Born in Cleveland, Ohio, Leza Marie McVey (née Sullivan) (1907–1984) was an innovative American ceramist and weaver.
McVey studied at the Cleveland Institute of Art (1927–1932) and at the Colorado Springs Fine Art Center (1943–1944). In 1932, she married the sculptor William Mozart McVey, and from 1935 to 1947, she worked as a ceramist in Houston, Austin, and San Antonio. William accepted a teaching position at the Cranbrook Academy of Art in Michigan in 1947, and there she met the Finnish artist Maija Grotell and became friends with the Japanese-American artist Toshiko Takaezu who studied at the Cranbrook Academy from 1951 to 1954. In 1953, McVey returned to her native city of Cleveland and established her studio "Pepper Pike".

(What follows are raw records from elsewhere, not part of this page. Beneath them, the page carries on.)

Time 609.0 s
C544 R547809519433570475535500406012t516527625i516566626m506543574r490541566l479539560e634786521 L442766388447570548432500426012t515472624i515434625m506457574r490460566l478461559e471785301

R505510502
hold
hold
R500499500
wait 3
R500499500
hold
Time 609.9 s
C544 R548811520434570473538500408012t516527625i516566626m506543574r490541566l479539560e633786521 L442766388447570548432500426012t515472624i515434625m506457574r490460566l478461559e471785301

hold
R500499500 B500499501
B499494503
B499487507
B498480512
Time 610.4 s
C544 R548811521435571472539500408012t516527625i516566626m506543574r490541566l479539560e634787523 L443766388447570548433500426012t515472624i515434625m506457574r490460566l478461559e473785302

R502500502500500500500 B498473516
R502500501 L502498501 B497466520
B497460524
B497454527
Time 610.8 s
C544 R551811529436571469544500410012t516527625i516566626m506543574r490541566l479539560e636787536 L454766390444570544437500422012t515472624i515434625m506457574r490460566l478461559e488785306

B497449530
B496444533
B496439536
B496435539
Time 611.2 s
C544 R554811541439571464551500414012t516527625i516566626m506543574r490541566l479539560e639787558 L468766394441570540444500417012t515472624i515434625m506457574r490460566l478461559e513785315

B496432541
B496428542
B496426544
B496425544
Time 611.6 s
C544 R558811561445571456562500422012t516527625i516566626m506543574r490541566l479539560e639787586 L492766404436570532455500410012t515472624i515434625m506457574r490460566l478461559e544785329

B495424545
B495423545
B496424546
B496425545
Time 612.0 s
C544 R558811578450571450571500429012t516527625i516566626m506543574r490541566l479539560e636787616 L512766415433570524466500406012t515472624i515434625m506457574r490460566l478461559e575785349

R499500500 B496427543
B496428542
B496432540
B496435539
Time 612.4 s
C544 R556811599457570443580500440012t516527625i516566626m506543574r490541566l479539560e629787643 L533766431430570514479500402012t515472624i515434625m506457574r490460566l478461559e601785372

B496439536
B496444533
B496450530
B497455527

McVey's large-scaled, biomorphic, asymmetrical work is said to reflect her dissatisfaction with wheel-thrown pieces and to have led the way for modern ceramic art in the United States. Influenced by surrealism, her sculptural stoneware and porcelain works embody the natural, organic form. In the 1960s, McVey's work slowed due to her failing eyesight.
Collections containing work
McVey's work may be found in several private, corporate, and public collections:
- Butler Institute of American Art, Youngstown, Ohio
- General Motors Corporation, Detroit, Michigan
- Smithsonian Institution, Washington, DC
Eidelberg, Martin P., The Ceramic Forms of Leza McVey. Hudson, New York: Philmark Publishers, 2002.